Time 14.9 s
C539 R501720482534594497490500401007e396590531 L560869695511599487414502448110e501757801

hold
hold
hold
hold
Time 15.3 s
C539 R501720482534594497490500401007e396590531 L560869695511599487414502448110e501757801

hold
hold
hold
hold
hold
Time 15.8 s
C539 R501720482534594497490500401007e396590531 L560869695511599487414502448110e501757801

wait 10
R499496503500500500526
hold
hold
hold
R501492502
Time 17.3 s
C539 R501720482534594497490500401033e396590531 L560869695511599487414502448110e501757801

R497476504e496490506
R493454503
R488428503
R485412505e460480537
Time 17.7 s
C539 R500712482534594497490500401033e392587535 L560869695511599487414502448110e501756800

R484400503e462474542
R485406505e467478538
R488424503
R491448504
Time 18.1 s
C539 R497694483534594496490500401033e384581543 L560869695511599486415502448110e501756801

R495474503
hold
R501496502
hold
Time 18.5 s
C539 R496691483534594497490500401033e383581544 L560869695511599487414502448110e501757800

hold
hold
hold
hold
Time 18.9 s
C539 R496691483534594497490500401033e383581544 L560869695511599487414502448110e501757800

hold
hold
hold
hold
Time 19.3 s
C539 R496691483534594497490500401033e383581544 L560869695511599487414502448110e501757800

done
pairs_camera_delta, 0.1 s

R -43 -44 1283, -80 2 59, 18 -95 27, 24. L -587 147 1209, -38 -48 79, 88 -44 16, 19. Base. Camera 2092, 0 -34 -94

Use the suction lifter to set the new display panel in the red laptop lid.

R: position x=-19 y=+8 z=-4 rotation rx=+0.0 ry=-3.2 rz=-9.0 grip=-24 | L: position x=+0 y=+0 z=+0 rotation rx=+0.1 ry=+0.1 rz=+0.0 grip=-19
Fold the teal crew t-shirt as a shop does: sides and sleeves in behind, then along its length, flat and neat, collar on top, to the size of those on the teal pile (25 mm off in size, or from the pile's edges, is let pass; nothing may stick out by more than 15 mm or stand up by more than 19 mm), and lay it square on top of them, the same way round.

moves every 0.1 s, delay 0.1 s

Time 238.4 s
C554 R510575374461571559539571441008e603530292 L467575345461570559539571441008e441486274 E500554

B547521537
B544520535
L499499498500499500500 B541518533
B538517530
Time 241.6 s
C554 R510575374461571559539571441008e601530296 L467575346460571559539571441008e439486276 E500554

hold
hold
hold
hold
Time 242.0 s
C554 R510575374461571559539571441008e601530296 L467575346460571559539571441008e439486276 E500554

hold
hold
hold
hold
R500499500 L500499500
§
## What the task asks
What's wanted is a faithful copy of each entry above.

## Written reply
Time 14.9 s
C539 R501720482534594497490500401007e396590531 L560869695511599487414502448110e501757801

hold
hold
hold
hold
Time 15.3 s
C539 R501720482534594497490500401007e396590531 L560869695511599487414502448110e501757801

hold
hold
hold
hold
hold
Time 15.8 s
C539 R501720482534594497490500401007e396590531 L560869695511599487414502448110e501757801

wait 10
R499496503500500500526
hold
hold
hold
R501492502
Time 17.3 s
C539 R501720482534594497490500401033e396590531 L560869695511599487414502448110e501757801

R497476504e496490506
R493454503
R488428503
R485412505e460480537
Time 17.7 s
C539 R500712482534594497490500401033e392587535 L560869695511599487414502448110e501756800

R484400503e462474542
R485406505e467478538
R488424503
R491448504
Time 18.1 s
C539 R497694483534594496490500401033e384581543 L560869695511599486415502448110e501756801

R495474503
hold
R501496502
hold
Time 18.5 s
C539 R496691483534594497490500401033e383581544 L560869695511599487414502448110e501757800

hold
hold
hold
hold
Time 18.9 s
C539 R496691483534594497490500401033e383581544 L560869695511599487414502448110e501757800

hold
hold
hold
hold
Time 19.3 s
C539 R496691483534594497490500401033e383581544 L560869695511599487414502448110e501757800

done
pairs_camera_delta, 0.1 s

R -43 -44 1283, -80 2 59, 18 -95 27, 24. L -587 147 1209, -38 -48 79, 88 -44 16, 19. Base. Camera 2092, 0 -34 -94

Use the suction lifter to set the new display panel in the red laptop lid.

R: position x=-19 y=+8 z=-4 rotation rx=+0.0 ry=-3.2 rz=-9.0 grip=-24 | L: position x=+0 y=+0 z=+0 rotation rx=+0.1 ry=+0.1 rz=+0.0 grip=-19
Fold the teal crew t-shirt as a shop does: sides and sleeves in behind, then along its length, flat and neat, collar on top, to the size of those on the teal pile (25 mm off in size, or from the pile's edges, is let pass; nothing may stick out by more than 15 mm or stand up by more than 19 mm), and lay it square on top of them, the same way round.

moves every 0.1 s, delay 0.1 s

Time 238.4 s
C554 R510575374461571559539571441008e603530292 L467575345461570559539571441008e441486274 E500554

B547521537
B544520535
L499499498500499500500 B541518533
B538517530
Time 241.6 s
C554 R510575374461571559539571441008e601530296 L467575346460571559539571441008e439486276 E500554

hold
hold
hold
hold
Time 242.0 s
C554 R510575374461571559539571441008e601530296 L467575346460571559539571441008e439486276 E500554

hold
hold
hold
hold
R500499500 L500499500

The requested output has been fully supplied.